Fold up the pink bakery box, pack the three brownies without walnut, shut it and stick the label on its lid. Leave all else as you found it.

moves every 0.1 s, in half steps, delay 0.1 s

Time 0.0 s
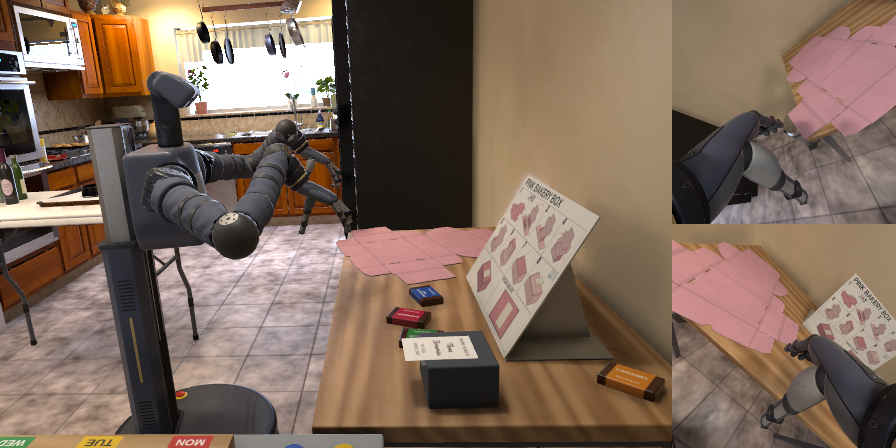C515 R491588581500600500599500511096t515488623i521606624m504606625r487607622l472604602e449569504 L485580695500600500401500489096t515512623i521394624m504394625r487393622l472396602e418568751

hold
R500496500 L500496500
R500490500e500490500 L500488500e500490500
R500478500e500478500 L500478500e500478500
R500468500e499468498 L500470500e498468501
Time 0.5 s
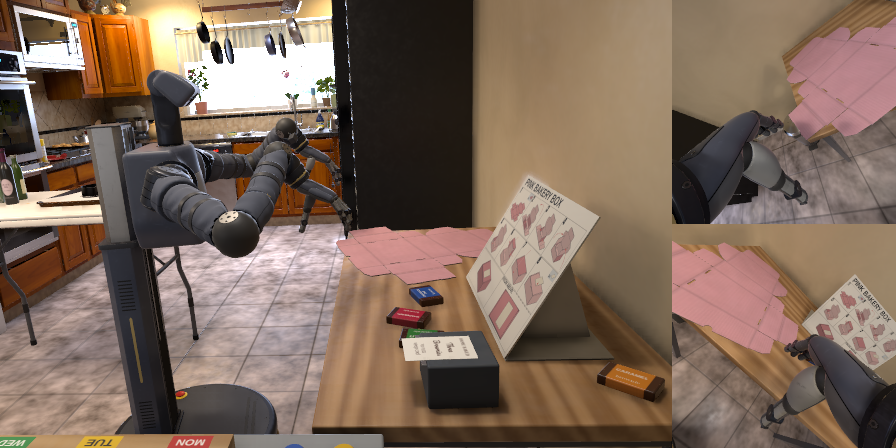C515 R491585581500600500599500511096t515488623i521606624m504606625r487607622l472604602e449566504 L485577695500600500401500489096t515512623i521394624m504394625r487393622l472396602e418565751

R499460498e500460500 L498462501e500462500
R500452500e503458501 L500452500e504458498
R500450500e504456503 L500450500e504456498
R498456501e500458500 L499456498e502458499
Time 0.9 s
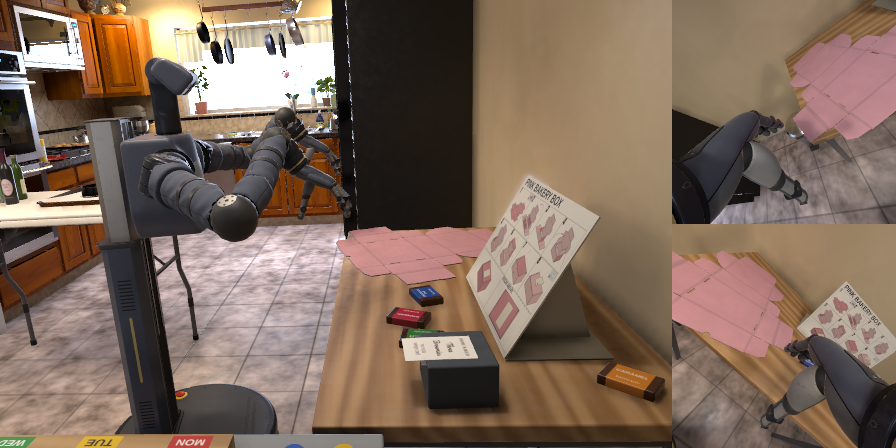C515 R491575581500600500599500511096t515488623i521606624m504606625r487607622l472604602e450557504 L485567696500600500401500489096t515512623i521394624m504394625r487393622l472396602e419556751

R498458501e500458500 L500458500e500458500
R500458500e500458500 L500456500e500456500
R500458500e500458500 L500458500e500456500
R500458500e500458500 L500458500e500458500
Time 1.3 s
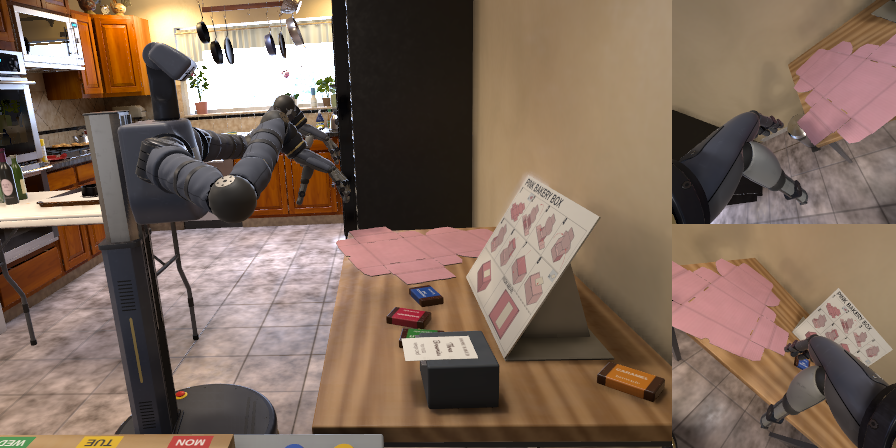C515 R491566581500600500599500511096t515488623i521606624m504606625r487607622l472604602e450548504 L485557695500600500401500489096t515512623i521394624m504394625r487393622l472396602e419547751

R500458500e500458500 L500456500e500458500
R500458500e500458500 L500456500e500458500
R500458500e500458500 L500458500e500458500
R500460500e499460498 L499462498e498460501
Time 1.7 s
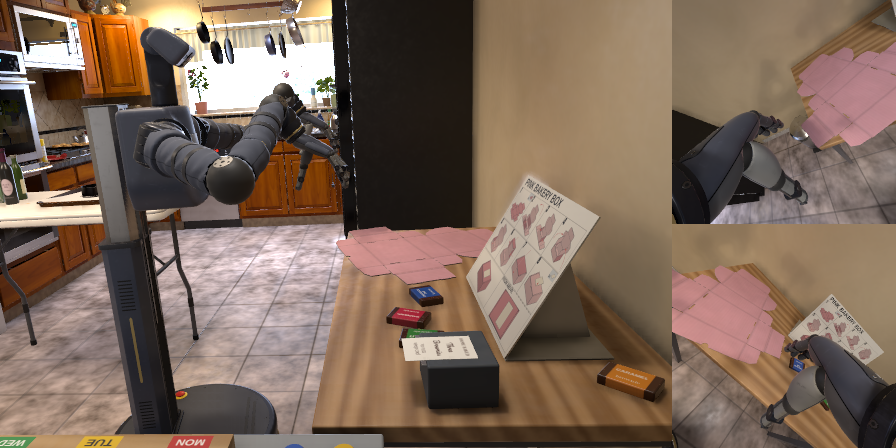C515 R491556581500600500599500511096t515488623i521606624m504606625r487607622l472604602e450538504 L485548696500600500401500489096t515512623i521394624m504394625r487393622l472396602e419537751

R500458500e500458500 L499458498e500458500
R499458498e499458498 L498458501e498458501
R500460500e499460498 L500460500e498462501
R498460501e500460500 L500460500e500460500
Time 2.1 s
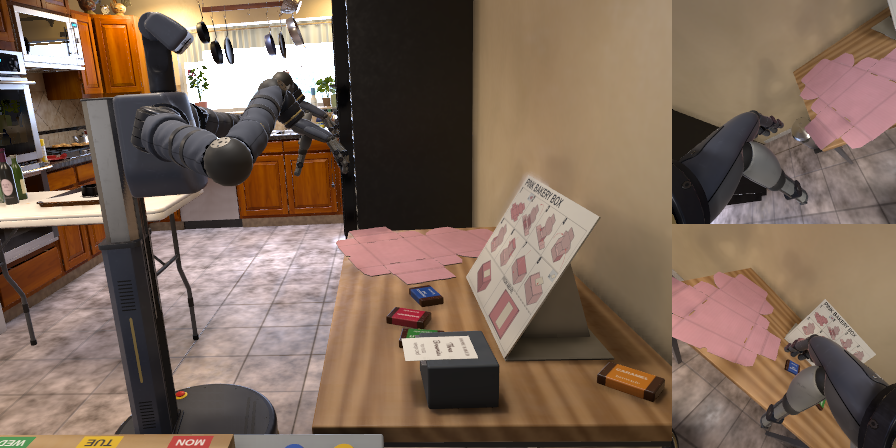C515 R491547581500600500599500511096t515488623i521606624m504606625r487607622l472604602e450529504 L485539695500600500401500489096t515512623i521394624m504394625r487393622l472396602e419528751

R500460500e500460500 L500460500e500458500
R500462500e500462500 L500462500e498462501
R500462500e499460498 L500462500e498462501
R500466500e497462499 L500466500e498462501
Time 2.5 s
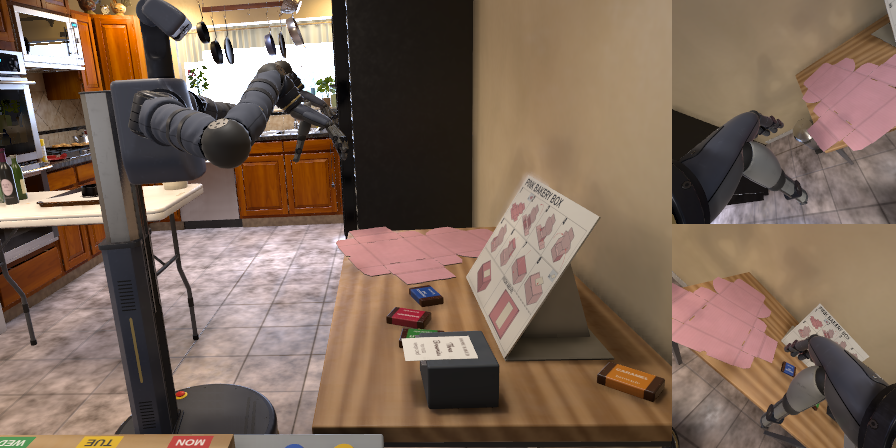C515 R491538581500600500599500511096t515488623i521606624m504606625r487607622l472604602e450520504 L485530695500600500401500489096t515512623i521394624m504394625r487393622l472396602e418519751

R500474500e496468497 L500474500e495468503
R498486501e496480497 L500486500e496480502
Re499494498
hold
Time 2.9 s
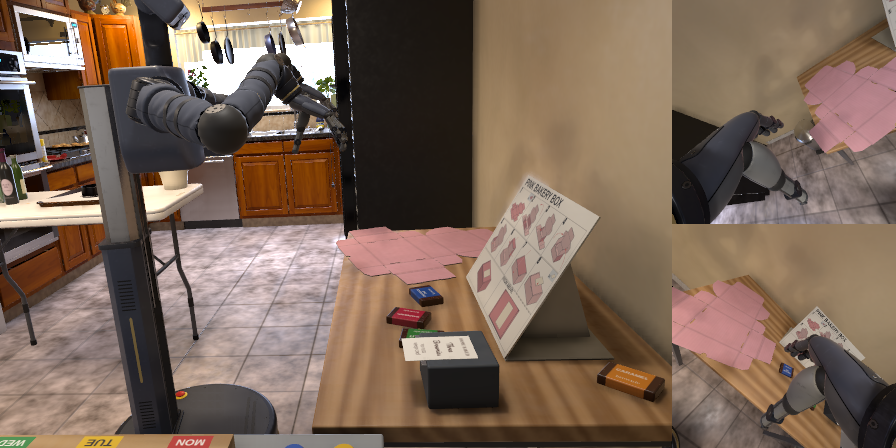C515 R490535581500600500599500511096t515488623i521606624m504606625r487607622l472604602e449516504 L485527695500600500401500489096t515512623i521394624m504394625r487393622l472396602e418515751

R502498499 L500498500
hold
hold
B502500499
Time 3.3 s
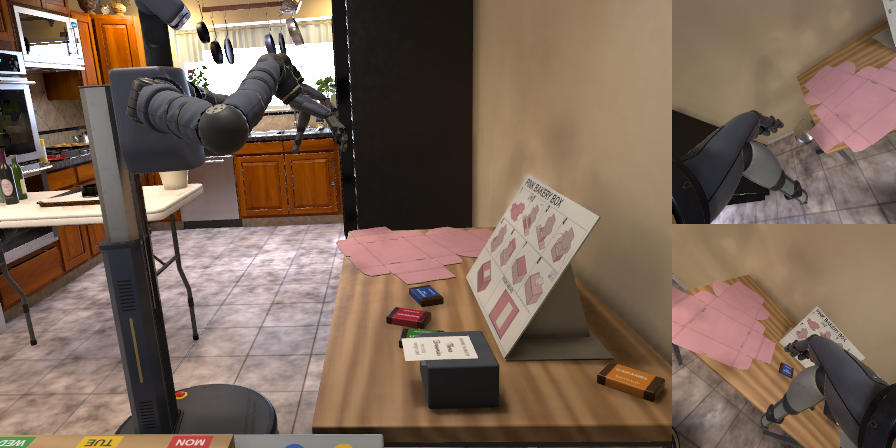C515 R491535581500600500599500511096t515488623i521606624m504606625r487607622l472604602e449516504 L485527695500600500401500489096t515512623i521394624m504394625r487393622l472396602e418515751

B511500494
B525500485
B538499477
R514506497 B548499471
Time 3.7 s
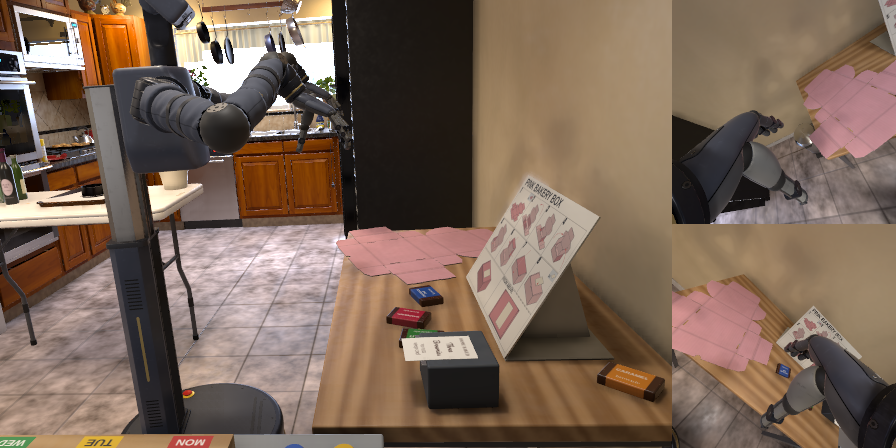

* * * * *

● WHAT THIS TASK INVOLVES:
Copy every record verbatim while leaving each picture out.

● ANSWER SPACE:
Fold up the pink bakery box, pack the three brownies without walnut, shut it and stick the label on its lid. Leave all else as you found it.

moves every 0.1 s, in half steps, delay 0.1 s

Time 0.0 s
C515 R491588581500600500599500511096t515488623i521606624m504606625r487607622l472604602e449569504 L485580695500600500401500489096t515512623i521394624m504394625r487393622l472396602e418568751

hold
R500496500 L500496500
R500490500e500490500 L500488500e500490500
R500478500e500478500 L500478500e500478500
R500468500e499468498 L500470500e498468501
Time 0.5 s
C515 R491585581500600500599500511096t515488623i521606624m504606625r487607622l472604602e449566504 L485577695500600500401500489096t515512623i521394624m504394625r487393622l472396602e418565751

R499460498e500460500 L498462501e500462500
R500452500e503458501 L500452500e504458498
R500450500e504456503 L500450500e504456498
R498456501e500458500 L499456498e502458499
Time 0.9 s
C515 R491575581500600500599500511096t515488623i521606624m504606625r487607622l472604602e450557504 L485567696500600500401500489096t515512623i521394624m504394625r487393622l472396602e419556751

R498458501e500458500 L500458500e500458500
R500458500e500458500 L500456500e500456500
R500458500e500458500 L500458500e500456500
R500458500e500458500 L500458500e500458500
Time 1.3 s
C515 R491566581500600500599500511096t515488623i521606624m504606625r487607622l472604602e450548504 L485557695500600500401500489096t515512623i521394624m504394625r487393622l472396602e419547751

R500458500e500458500 L500456500e500458500
R500458500e500458500 L500456500e500458500
R500458500e500458500 L500458500e500458500
R500460500e499460498 L499462498e498460501
Time 1.7 s
C515 R491556581500600500599500511096t515488623i521606624m504606625r487607622l472604602e450538504 L485548696500600500401500489096t515512623i521394624m504394625r487393622l472396602e419537751

R500458500e500458500 L499458498e500458500
R499458498e499458498 L498458501e498458501
R500460500e499460498 L500460500e498462501
R498460501e500460500 L500460500e500460500
Time 2.1 s
C515 R491547581500600500599500511096t515488623i521606624m504606625r487607622l472604602e450529504 L485539695500600500401500489096t515512623i521394624m504394625r487393622l472396602e419528751

R500460500e500460500 L500460500e500458500
R500462500e500462500 L500462500e498462501
R500462500e499460498 L500462500e498462501
R500466500e497462499 L500466500e498462501
Time 2.5 s
C515 R491538581500600500599500511096t515488623i521606624m504606625r487607622l472604602e450520504 L485530695500600500401500489096t515512623i521394624m504394625r487393622l472396602e418519751

R500474500e496468497 L500474500e495468503
R498486501e496480497 L500486500e496480502
Re499494498
hold
Time 2.9 s
C515 R490535581500600500599500511096t515488623i521606624m504606625r487607622l472604602e449516504 L485527695500600500401500489096t515512623i521394624m504394625r487393622l472396602e418515751

R502498499 L500498500
hold
hold
B502500499
Time 3.3 s
C515 R491535581500600500599500511096t515488623i521606624m504606625r487607622l472604602e449516504 L485527695500600500401500489096t515512623i521394624m504394625r487393622l472396602e418515751

B511500494
B525500485
B538499477
R514506497 B548499471
Time 3.7 s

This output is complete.